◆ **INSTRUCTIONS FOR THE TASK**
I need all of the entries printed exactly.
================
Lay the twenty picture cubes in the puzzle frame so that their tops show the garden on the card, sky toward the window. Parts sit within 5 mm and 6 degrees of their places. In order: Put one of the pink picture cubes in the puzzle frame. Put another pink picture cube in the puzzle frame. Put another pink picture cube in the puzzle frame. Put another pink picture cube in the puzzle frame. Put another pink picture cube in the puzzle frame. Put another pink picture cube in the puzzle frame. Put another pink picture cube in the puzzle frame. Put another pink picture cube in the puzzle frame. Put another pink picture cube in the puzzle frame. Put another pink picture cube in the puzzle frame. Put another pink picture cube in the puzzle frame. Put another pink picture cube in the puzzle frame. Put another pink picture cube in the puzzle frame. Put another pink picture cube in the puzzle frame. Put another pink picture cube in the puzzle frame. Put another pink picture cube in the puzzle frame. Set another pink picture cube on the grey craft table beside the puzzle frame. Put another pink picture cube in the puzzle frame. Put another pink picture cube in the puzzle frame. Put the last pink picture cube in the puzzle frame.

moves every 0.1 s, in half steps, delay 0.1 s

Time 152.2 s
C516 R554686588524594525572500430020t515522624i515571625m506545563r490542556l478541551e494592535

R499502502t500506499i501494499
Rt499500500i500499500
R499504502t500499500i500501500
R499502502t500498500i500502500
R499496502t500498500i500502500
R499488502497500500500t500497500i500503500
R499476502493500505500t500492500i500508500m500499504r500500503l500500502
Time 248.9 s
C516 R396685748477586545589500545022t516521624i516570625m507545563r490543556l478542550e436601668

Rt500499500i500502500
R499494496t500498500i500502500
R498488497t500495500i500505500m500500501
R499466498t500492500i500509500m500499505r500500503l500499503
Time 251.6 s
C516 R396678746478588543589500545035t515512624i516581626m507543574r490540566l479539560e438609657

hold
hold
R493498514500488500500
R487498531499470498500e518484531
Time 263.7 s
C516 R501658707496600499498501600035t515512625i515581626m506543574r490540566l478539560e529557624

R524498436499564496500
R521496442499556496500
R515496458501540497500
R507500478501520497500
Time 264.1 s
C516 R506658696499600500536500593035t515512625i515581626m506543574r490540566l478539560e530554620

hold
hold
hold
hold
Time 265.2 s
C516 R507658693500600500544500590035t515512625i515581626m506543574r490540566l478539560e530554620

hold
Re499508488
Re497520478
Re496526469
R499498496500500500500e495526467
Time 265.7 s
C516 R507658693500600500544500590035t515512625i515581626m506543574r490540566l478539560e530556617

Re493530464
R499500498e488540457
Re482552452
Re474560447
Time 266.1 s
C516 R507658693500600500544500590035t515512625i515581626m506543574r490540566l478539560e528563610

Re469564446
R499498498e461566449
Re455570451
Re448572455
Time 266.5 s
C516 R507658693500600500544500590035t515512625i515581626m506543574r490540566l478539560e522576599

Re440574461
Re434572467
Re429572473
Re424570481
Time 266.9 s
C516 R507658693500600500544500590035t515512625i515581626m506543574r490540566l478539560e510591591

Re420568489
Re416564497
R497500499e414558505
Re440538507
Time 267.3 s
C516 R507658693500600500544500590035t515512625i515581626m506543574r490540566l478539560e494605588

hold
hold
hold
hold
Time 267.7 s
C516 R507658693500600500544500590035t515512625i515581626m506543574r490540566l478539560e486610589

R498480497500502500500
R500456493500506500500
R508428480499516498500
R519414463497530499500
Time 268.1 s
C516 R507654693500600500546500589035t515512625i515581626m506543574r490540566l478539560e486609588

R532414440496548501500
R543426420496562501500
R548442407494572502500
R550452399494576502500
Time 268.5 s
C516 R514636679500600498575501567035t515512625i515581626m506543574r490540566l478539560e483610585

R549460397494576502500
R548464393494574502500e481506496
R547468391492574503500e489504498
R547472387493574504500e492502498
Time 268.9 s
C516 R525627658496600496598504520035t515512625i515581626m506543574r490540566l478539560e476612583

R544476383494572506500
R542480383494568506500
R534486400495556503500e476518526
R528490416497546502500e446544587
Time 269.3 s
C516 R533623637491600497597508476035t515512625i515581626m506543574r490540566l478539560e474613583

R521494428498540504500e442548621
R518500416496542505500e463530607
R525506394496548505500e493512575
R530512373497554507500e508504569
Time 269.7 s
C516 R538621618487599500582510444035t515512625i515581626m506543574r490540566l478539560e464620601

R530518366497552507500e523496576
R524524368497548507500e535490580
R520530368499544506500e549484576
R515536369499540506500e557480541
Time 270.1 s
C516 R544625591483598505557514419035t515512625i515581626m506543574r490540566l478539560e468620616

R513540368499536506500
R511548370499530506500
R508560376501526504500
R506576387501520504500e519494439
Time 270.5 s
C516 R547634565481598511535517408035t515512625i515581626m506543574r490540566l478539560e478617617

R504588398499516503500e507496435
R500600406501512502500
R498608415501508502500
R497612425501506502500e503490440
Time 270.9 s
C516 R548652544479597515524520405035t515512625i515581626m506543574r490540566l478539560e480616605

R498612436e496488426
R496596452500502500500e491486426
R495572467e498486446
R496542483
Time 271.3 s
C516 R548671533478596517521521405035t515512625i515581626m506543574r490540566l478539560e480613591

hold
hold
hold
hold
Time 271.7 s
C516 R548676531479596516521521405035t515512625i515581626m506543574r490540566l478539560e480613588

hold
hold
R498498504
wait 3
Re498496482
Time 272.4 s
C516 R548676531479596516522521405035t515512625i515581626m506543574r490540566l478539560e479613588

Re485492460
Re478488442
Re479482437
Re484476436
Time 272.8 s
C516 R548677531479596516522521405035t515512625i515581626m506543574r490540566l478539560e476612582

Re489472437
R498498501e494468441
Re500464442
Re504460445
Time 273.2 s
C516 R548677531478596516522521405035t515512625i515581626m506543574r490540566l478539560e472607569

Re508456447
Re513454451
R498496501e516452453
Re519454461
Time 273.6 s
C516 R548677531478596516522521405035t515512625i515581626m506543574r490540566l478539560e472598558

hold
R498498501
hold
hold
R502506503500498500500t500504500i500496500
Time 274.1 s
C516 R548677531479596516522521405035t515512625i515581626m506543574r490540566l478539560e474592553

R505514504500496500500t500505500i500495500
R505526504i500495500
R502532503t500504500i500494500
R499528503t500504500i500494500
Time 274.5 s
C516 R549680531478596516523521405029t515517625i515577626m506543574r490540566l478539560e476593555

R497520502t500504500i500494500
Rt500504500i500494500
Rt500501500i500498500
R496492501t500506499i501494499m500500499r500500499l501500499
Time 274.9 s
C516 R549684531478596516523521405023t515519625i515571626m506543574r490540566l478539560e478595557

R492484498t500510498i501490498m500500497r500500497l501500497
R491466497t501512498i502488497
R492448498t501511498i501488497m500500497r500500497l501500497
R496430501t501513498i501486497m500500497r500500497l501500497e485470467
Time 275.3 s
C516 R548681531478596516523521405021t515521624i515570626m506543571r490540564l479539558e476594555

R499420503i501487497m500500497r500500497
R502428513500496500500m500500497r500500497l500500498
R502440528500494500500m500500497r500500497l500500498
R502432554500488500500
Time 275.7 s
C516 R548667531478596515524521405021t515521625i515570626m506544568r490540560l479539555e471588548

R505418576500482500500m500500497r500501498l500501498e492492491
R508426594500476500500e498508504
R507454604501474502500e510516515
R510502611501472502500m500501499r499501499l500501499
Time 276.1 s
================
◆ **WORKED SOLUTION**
Lay the twenty picture cubes in the puzzle frame so that their tops show the garden on the card, sky toward the window. Parts sit within 5 mm and 6 degrees of their places. In order: Put one of the pink picture cubes in the puzzle frame. Put another pink picture cube in the puzzle frame. Put another pink picture cube in the puzzle frame. Put another pink picture cube in the puzzle frame. Put another pink picture cube in the puzzle frame. Put another pink picture cube in the puzzle frame. Put another pink picture cube in the puzzle frame. Put another pink picture cube in the puzzle frame. Put another pink picture cube in the puzzle frame. Put another pink picture cube in the puzzle frame. Put another pink picture cube in the puzzle frame. Put another pink picture cube in the puzzle frame. Put another pink picture cube in the puzzle frame. Put another pink picture cube in the puzzle frame. Put another pink picture cube in the puzzle frame. Put another pink picture cube in the puzzle frame. Set another pink picture cube on the grey craft table beside the puzzle frame. Put another pink picture cube in the puzzle frame. Put another pink picture cube in the puzzle frame. Put the last pink picture cube in the puzzle frame.

moves every 0.1 s, in half steps, delay 0.1 s

Time 152.2 s
C516 R554686588524594525572500430020t515522624i515571625m506545563r490542556l478541551e494592535

R499502502t500506499i501494499
Rt499500500i500499500
R499504502t500499500i500501500
R499502502t500498500i500502500
R499496502t500498500i500502500
R499488502497500500500t500497500i500503500
R499476502493500505500t500492500i500508500m500499504r500500503l500500502
Time 248.9 s
C516 R396685748477586545589500545022t516521624i516570625m507545563r490543556l478542550e436601668

Rt500499500i500502500
R499494496t500498500i500502500
R498488497t500495500i500505500m500500501
R499466498t500492500i500509500m500499505r500500503l500499503
Time 251.6 s
C516 R396678746478588543589500545035t515512624i516581626m507543574r490540566l479539560e438609657

hold
hold
R493498514500488500500
R487498531499470498500e518484531
Time 263.7 s
C516 R501658707496600499498501600035t515512625i515581626m506543574r490540566l478539560e529557624

R524498436499564496500
R521496442499556496500
R515496458501540497500
R507500478501520497500
Time 264.1 s
C516 R506658696499600500536500593035t515512625i515581626m506543574r490540566l478539560e530554620

hold
hold
hold
hold
Time 265.2 s
C516 R507658693500600500544500590035t515512625i515581626m506543574r490540566l478539560e530554620

hold
Re499508488
Re497520478
Re496526469
R499498496500500500500e495526467
Time 265.7 s
C516 R507658693500600500544500590035t515512625i515581626m506543574r490540566l478539560e530556617

Re493530464
R499500498e488540457
Re482552452
Re474560447
Time 266.1 s
C516 R507658693500600500544500590035t515512625i515581626m506543574r490540566l478539560e528563610

Re469564446
R499498498e461566449
Re455570451
Re448572455
Time 266.5 s
C516 R507658693500600500544500590035t515512625i515581626m506543574r490540566l478539560e522576599

Re440574461
Re434572467
Re429572473
Re424570481
Time 266.9 s
C516 R507658693500600500544500590035t515512625i515581626m506543574r490540566l478539560e510591591

Re420568489
Re416564497
R497500499e414558505
Re440538507
Time 267.3 s
C516 R507658693500600500544500590035t515512625i515581626m506543574r490540566l478539560e494605588

hold
hold
hold
hold
Time 267.7 s
C516 R507658693500600500544500590035t515512625i515581626m506543574r490540566l478539560e486610589

R498480497500502500500
R500456493500506500500
R508428480499516498500
R519414463497530499500
Time 268.1 s
C516 R507654693500600500546500589035t515512625i515581626m506543574r490540566l478539560e486609588

R532414440496548501500
R543426420496562501500
R548442407494572502500
R550452399494576502500
Time 268.5 s
C516 R514636679500600498575501567035t515512625i515581626m506543574r490540566l478539560e483610585

R549460397494576502500
R548464393494574502500e481506496
R547468391492574503500e489504498
R547472387493574504500e492502498
Time 268.9 s
C516 R525627658496600496598504520035t515512625i515581626m506543574r490540566l478539560e476612583

R544476383494572506500
R542480383494568506500
R534486400495556503500e476518526
R528490416497546502500e446544587
Time 269.3 s
C516 R533623637491600497597508476035t515512625i515581626m506543574r490540566l478539560e474613583

R521494428498540504500e442548621
R518500416496542505500e463530607
R525506394496548505500e493512575
R530512373497554507500e508504569
Time 269.7 s
C516 R538621618487599500582510444035t515512625i515581626m506543574r490540566l478539560e464620601

R530518366497552507500e523496576
R524524368497548507500e535490580
R520530368499544506500e549484576
R515536369499540506500e557480541
Time 270.1 s
C516 R544625591483598505557514419035t515512625i515581626m506543574r490540566l478539560e468620616

R513540368499536506500
R511548370499530506500
R508560376501526504500
R506576387501520504500e519494439
Time 270.5 s
C516 R547634565481598511535517408035t515512625i515581626m506543574r490540566l478539560e478617617

R504588398499516503500e507496435
R500600406501512502500
R498608415501508502500
R497612425501506502500e503490440
Time 270.9 s
C516 R548652544479597515524520405035t515512625i515581626m506543574r490540566l478539560e480616605

R498612436e496488426
R496596452500502500500e491486426
R495572467e498486446
R496542483
Time 271.3 s
C516 R548671533478596517521521405035t515512625i515581626m506543574r490540566l478539560e480613591

hold
hold
hold
hold
Time 271.7 s
C516 R548676531479596516521521405035t515512625i515581626m506543574r490540566l478539560e480613588

hold
hold
R498498504
wait 3
Re498496482
Time 272.4 s
C516 R548676531479596516522521405035t515512625i515581626m506543574r490540566l478539560e479613588

Re485492460
Re478488442
Re479482437
Re484476436
Time 272.8 s
C516 R548677531479596516522521405035t515512625i515581626m506543574r490540566l478539560e476612582

Re489472437
R498498501e494468441
Re500464442
Re504460445
Time 273.2 s
C516 R548677531478596516522521405035t515512625i515581626m506543574r490540566l478539560e472607569

Re508456447
Re513454451
R498496501e516452453
Re519454461
Time 273.6 s
C516 R548677531478596516522521405035t515512625i515581626m506543574r490540566l478539560e472598558

hold
R498498501
hold
hold
R502506503500498500500t500504500i500496500
Time 274.1 s
C516 R548677531479596516522521405035t515512625i515581626m506543574r490540566l478539560e474592553

R505514504500496500500t500505500i500495500
R505526504i500495500
R502532503t500504500i500494500
R499528503t500504500i500494500
Time 274.5 s
C516 R549680531478596516523521405029t515517625i515577626m506543574r490540566l478539560e476593555

R497520502t500504500i500494500
Rt500504500i500494500
Rt500501500i500498500
R496492501t500506499i501494499m500500499r500500499l501500499
Time 274.9 s
C516 R549684531478596516523521405023t515519625i515571626m506543574r490540566l478539560e478595557

R492484498t500510498i501490498m500500497r500500497l501500497
R491466497t501512498i502488497
R492448498t501511498i501488497m500500497r500500497l501500497
R496430501t501513498i501486497m500500497r500500497l501500497e485470467
Time 275.3 s
C516 R548681531478596516523521405021t515521624i515570626m506543571r490540564l479539558e476594555

R499420503i501487497m500500497r500500497
R502428513500496500500m500500497r500500497l500500498
R502440528500494500500m500500497r500500497l500500498
R502432554500488500500
Time 275.7 s
C516 R548667531478596515524521405021t515521625i515570626m506544568r490540560l479539555e471588548

R505418576500482500500m500500497r500501498l500501498e492492491
R508426594500476500500e498508504
R507454604501474502500e510516515
R510502611501472502500m500501499r499501499l500501499
Time 276.1 s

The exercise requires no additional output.